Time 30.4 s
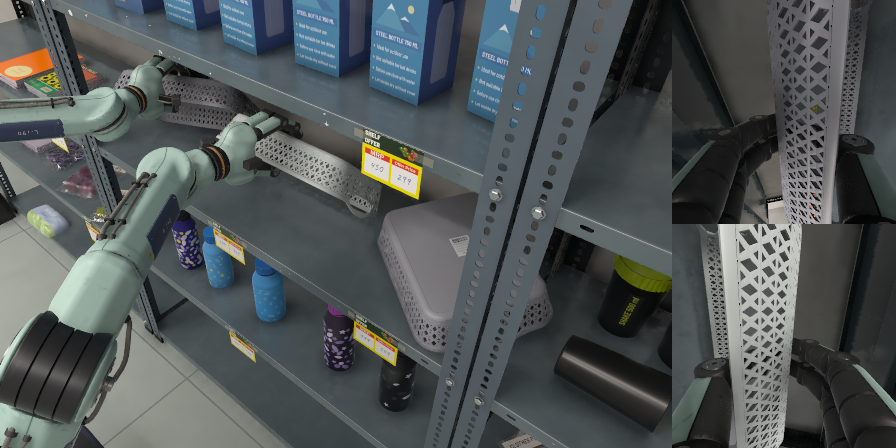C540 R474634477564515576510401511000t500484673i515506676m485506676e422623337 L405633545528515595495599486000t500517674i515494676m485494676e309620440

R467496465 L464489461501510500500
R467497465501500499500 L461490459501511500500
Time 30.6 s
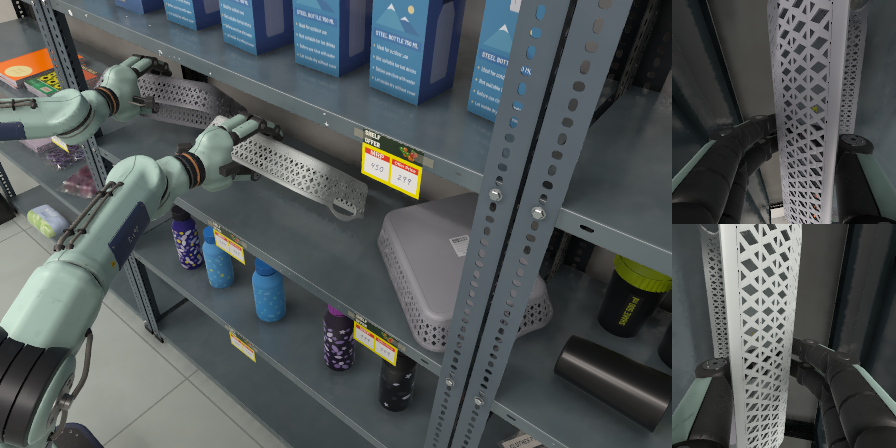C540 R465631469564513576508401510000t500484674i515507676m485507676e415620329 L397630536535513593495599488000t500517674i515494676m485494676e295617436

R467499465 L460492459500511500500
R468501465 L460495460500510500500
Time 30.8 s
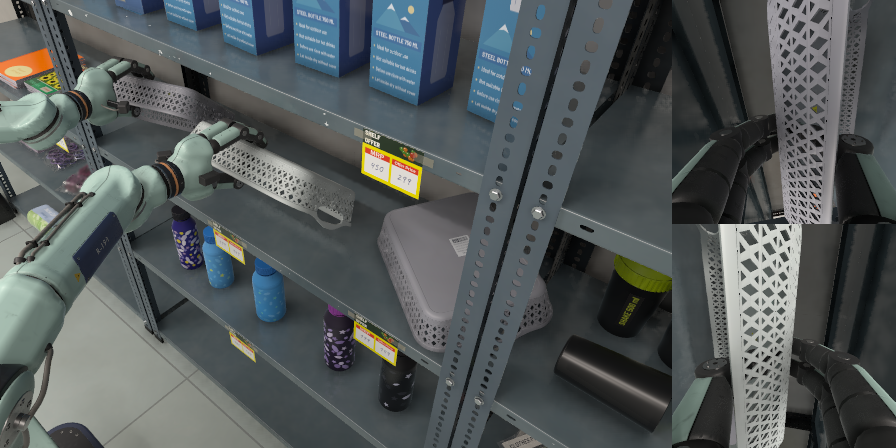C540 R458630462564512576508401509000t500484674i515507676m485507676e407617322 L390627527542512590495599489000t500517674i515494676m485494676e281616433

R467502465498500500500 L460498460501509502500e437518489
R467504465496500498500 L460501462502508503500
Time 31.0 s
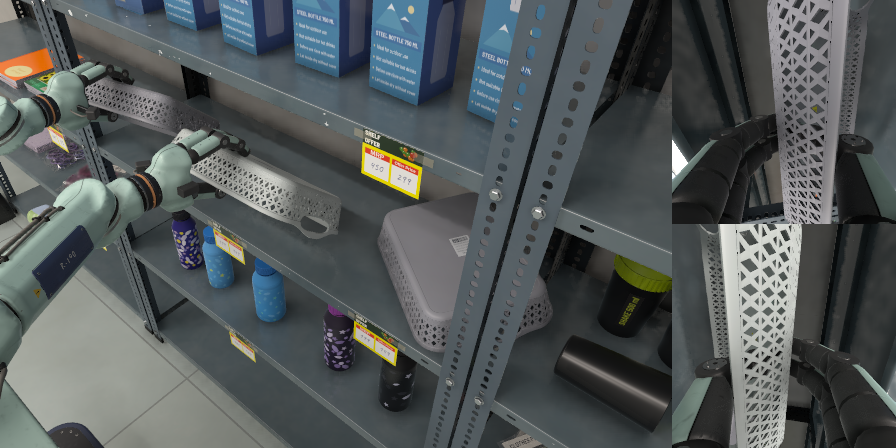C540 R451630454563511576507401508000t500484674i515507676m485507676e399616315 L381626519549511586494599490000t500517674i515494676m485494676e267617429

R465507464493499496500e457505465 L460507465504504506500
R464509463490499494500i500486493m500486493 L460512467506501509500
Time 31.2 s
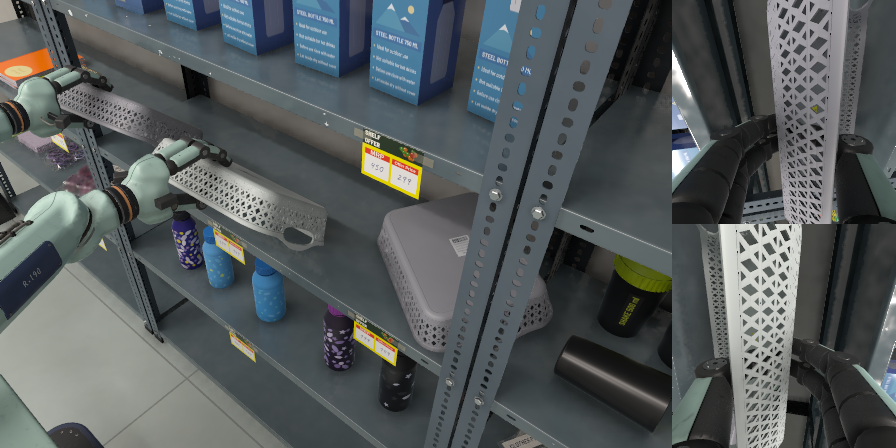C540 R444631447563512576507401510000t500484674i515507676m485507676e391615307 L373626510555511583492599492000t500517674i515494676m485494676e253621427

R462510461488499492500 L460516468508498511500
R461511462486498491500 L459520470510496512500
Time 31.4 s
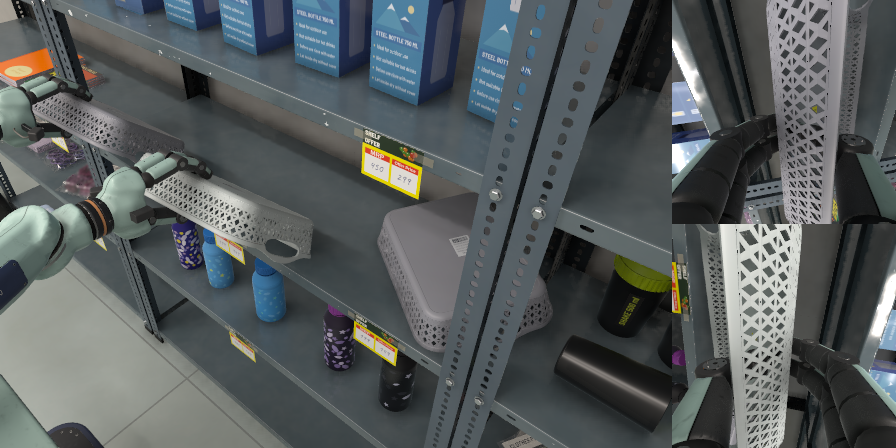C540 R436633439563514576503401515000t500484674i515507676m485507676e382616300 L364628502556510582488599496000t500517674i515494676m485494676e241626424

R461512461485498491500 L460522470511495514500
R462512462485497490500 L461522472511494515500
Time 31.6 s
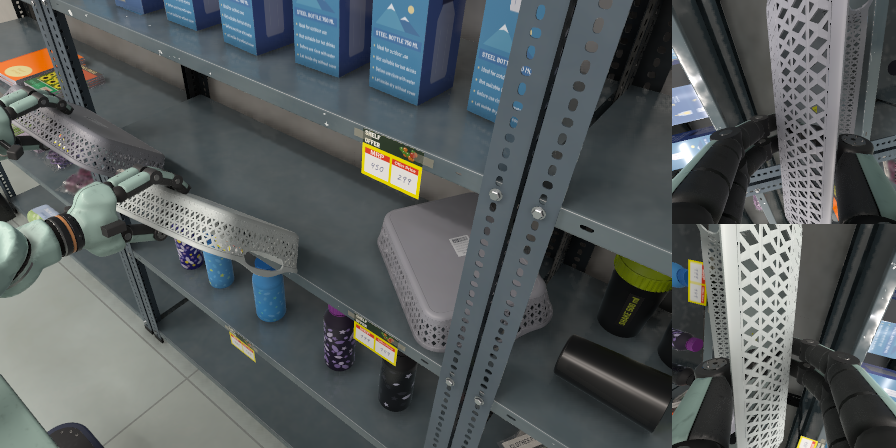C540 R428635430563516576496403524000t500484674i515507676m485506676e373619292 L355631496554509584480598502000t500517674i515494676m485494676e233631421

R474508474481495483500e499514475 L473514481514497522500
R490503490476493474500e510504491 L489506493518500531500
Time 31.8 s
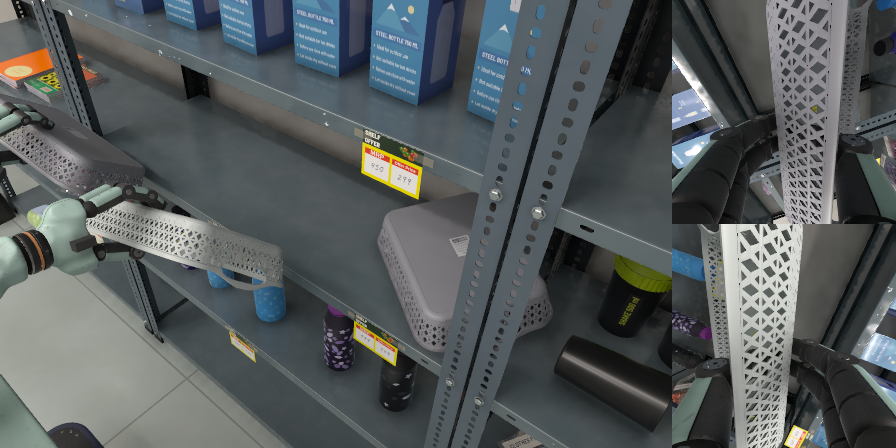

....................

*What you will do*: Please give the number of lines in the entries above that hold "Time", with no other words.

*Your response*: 8